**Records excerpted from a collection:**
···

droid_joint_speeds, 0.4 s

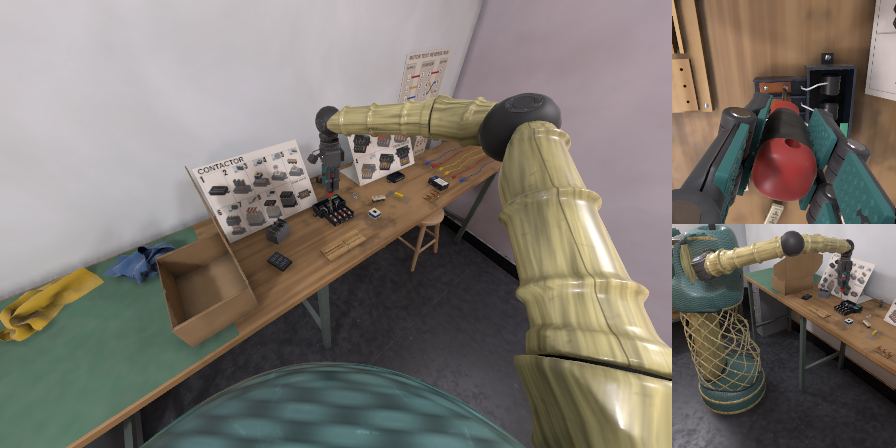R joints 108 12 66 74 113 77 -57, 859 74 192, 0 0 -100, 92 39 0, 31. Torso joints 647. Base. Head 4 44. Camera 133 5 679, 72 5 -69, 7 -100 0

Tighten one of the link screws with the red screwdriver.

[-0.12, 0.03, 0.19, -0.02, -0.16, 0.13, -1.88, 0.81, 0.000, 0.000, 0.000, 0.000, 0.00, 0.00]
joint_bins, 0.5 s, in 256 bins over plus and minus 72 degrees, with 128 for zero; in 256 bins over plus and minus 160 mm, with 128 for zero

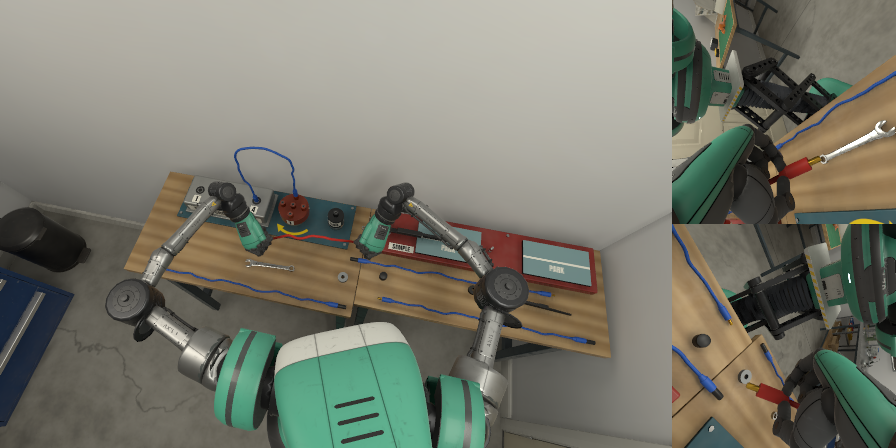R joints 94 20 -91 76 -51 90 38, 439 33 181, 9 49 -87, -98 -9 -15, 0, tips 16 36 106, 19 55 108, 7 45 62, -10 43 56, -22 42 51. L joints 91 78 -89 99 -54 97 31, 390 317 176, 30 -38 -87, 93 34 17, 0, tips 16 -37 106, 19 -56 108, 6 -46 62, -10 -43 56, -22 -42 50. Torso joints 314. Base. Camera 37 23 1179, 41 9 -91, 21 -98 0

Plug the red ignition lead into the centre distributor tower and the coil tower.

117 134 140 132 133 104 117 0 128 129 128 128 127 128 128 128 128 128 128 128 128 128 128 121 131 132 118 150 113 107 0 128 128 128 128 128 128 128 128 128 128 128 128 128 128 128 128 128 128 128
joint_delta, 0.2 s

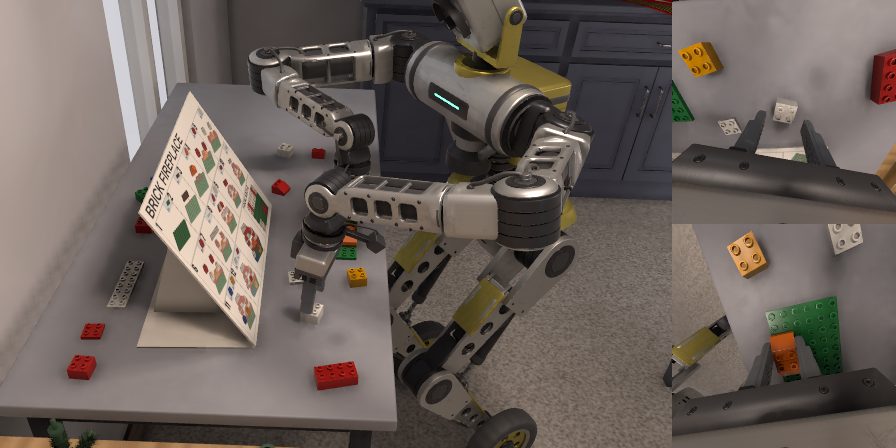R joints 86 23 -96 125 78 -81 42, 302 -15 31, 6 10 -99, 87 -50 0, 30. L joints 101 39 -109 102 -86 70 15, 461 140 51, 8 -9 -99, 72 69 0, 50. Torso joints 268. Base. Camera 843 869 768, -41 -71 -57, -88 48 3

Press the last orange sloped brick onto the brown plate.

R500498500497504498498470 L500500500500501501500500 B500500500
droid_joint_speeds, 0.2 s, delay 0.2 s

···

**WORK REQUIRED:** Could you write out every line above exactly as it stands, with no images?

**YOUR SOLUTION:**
droid_joint_speeds, 0.4 s

R joints 108 12 66 74 113 77 -57, 859 74 192, 0 0 -100, 92 39 0, 31. Torso joints 647. Base. Head 4 44. Camera 133 5 679, 72 5 -69, 7 -100 0

Tighten one of the link screws with the red screwdriver.

[-0.12, 0.03, 0.19, -0.02, -0.16, 0.13, -1.88, 0.81, 0.000, 0.000, 0.000, 0.000, 0.00, 0.00]
joint_bins, 0.5 s, in 256 bins over plus and minus 72 degrees, with 128 for zero; in 256 bins over plus and minus 160 mm, with 128 for zero

R joints 94 20 -91 76 -51 90 38, 439 33 181, 9 49 -87, -98 -9 -15, 0, tips 16 36 106, 19 55 108, 7 45 62, -10 43 56, -22 42 51. L joints 91 78 -89 99 -54 97 31, 390 317 176, 30 -38 -87, 93 34 17, 0, tips 16 -37 106, 19 -56 108, 6 -46 62, -10 -43 56, -22 -42 50. Torso joints 314. Base. Camera 37 23 1179, 41 9 -91, 21 -98 0

Plug the red ignition lead into the centre distributor tower and the coil tower.

117 134 140 132 133 104 117 0 128 129 128 128 127 128 128 128 128 128 128 128 128 128 128 121 131 132 118 150 113 107 0 128 128 128 128 128 128 128 128 128 128 128 128 128 128 128 128 128 128 128
joint_delta, 0.2 s

R joints 86 23 -96 125 78 -81 42, 302 -15 31, 6 10 -99, 87 -50 0, 30. L joints 101 39 -109 102 -86 70 15, 461 140 51, 8 -9 -99, 72 69 0, 50. Torso joints 268. Base. Camera 843 869 768, -41 -71 -57, -88 48 3

Press the last orange sloped brick onto the brown plate.

R500498500497504498498470 L500500500500501501500500 B500500500
droid_joint_speeds, 0.2 s, delay 0.2 s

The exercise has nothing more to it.